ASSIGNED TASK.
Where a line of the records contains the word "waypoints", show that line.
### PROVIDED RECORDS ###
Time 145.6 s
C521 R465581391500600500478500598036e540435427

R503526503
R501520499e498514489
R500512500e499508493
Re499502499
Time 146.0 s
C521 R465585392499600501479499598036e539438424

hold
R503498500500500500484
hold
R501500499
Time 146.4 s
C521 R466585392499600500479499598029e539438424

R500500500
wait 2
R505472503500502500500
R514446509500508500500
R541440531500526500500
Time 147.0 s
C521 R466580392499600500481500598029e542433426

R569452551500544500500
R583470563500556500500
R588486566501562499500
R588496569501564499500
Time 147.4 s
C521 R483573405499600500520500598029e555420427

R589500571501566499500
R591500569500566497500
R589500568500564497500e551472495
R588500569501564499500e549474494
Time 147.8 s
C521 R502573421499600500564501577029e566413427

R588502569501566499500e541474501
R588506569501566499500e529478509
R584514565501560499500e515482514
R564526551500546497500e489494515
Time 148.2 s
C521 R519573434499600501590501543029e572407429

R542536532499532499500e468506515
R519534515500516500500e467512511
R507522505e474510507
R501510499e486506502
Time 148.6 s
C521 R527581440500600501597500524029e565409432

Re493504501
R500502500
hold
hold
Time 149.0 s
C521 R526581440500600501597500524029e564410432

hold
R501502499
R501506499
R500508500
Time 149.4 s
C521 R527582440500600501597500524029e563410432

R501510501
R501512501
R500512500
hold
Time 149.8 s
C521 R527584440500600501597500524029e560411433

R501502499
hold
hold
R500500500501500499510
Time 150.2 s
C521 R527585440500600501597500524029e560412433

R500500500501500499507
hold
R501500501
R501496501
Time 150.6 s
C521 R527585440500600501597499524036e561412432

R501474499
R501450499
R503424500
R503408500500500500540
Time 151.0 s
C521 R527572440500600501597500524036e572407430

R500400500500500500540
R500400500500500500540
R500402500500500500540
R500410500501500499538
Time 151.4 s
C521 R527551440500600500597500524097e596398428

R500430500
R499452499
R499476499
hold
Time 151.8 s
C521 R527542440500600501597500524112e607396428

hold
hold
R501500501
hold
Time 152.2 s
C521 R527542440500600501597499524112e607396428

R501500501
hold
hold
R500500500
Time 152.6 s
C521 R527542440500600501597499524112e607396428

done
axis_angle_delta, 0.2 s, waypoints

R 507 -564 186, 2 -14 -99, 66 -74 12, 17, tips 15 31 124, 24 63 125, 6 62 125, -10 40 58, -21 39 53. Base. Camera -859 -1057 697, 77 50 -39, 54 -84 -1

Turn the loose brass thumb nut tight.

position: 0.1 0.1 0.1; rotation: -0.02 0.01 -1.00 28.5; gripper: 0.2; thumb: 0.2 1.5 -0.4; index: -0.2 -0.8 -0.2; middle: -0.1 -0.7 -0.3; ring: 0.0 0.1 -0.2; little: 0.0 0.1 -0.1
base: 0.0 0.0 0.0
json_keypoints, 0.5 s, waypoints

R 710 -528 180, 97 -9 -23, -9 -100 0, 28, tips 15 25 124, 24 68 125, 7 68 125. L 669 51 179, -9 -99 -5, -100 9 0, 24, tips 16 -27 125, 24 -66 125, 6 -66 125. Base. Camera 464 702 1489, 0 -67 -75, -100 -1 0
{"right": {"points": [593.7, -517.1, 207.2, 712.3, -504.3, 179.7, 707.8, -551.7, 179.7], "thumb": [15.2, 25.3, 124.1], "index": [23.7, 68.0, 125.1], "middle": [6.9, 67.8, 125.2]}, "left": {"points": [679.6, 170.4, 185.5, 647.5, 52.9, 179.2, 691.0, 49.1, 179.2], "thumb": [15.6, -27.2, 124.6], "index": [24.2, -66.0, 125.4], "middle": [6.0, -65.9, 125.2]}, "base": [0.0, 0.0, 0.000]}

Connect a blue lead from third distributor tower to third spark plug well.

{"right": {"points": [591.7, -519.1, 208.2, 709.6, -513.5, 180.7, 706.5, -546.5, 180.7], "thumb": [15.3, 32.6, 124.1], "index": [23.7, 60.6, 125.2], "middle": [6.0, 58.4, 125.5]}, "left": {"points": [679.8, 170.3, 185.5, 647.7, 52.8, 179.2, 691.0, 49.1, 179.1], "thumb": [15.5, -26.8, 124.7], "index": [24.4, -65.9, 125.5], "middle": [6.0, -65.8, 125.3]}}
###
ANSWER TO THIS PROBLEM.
axis_angle_delta, 0.2 s, waypoints
json_keypoints, 0.5 s, waypoints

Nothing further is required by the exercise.